McLaren, the pastor of Cedar Ridge Community Church in the Baltimore/Washington area, seeks to explain the ways in which the churches in the Western world, liberal or conservative, Protestant or Catholic, have been taken captive by “modernity.” This modern way of thinking has shaped and formed the Christian faith in its own likeness, a likeness that is often far from the image of God. However, it is difficult for people who have been eating, sleeping and breathing modernity to see that their way of understanding the Christian faith has been molded by this great and powerful force.
Postmodernity, another great and powerful force, is a reaction to modernity and is in many ways replacing modernity in the West. How will this impact the Christian faith? McLaren gives some possible scenarios using the format of a dialogue between two people, a modern man and a postmodern man, who represent these two forces. Although his writing is sometimes uneven, McLaren is attempting to describe the tension between modernity and postmodernity using a postmodern form: narrative. The book is not a list of doctrines, nor is it a theology textbook. It is a story.
McLaren begins by describing his own spiritual journey and his own intellectual development as a search for the answer to this question: “Why am I not the same kind of Christian I used to be?” His answer is that he lives on the brink of a huge worldview shift. The West is leaving the modern world and moving into the postmodern one. Just as modernity shaped Christianity, so postmodernity is and will continue to shape our understanding of authentic Christian faith. McLaren describes this worldview shift by imagining two people in a conversation, Pastor Dan who represents the modern Christian and Neo who represents the postmodern Christian or the neo-Christian. By the end of the book, it is clear that McLaren is making a case for neo-Christianity, “a new kind of Christian”.

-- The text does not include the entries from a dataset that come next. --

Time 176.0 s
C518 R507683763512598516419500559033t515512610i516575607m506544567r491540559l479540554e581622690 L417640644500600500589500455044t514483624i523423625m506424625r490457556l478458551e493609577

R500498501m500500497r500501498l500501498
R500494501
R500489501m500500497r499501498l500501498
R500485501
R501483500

This book has caused some controversy among Evangelicals, mainly because McLaren is indicating that Evangelicalism is not the pure Christian faith but rather is Christianity seen through the lens of modernity, or perhaps forced into a modern-shaped box. He questions many of the beliefs and practices that are central to an Evangelical understanding of the Christian faith: beliefs such as the inerrancy of Scripture, and practices such as the emphasis on an individual personal relationship with Jesus.

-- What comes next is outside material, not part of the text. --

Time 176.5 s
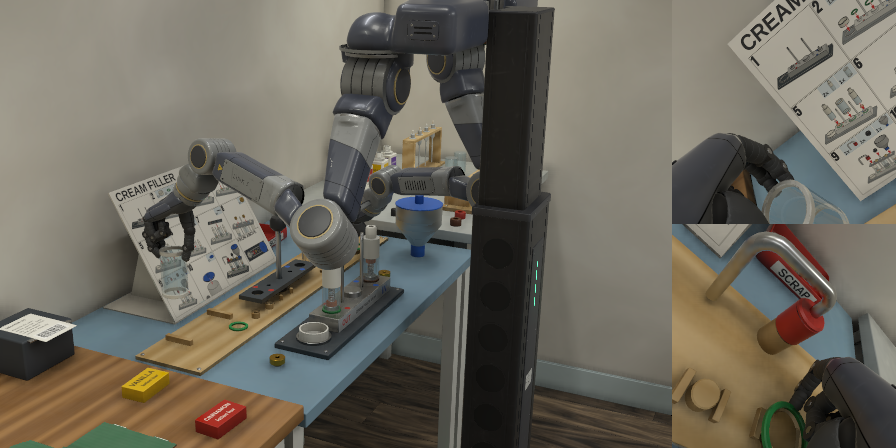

Although many people may be surprised by McLaren’s views, his ideas are not new or unique. For the last decade, theologians Nancey Murphy (Professor at Fuller Seminary and co-author of Beyond Liberalism and Fundamentalism: How Modern and Postmodern Philosophy Set the Theological Agenda) and Stan Grenz (Professor at Regent College and author of a number of books on postmodernism including Renewing the Center: Evangelical Theology in a Post-Theological Era), among others, have been pointing out the connections between Evangelicalism and modernity. Grenz has also written extensively on ways to be postmodern and Evangelical. What McLaren has done that is unique is package Murphy and Grenz’s views so they can be understood at the popular level. In addition, McLaren has attempted to address many of the questions churchgoers might have about his views.

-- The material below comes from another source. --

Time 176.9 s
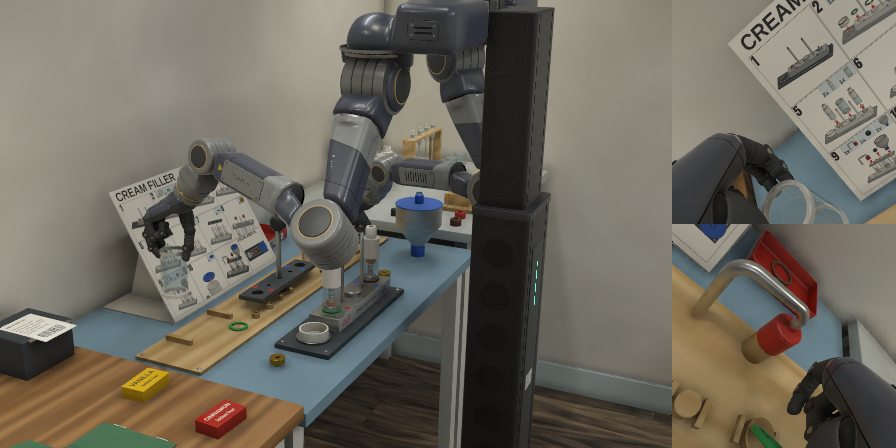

Having rejoiced (perhaps too much) in McLaren’s approach, I do want to point out a few areas in which I am not convinced by his views. Although he states that we should not say “modernism-bad, postmodernism-good,” he seems to embrace his understanding of postmodernism uncritically. Of course, one of the characteristics of postmoderism according to McLaren is that it is “post-critical.” As an academic, I say there is still room for critiquing any number of ideas, including postmodernism. This brings up a larger question: is postmodernism as it is popularly practiced more welcoming to an authentic Christian faith? McLaren seems to assume this, and I am also leaning in this direction.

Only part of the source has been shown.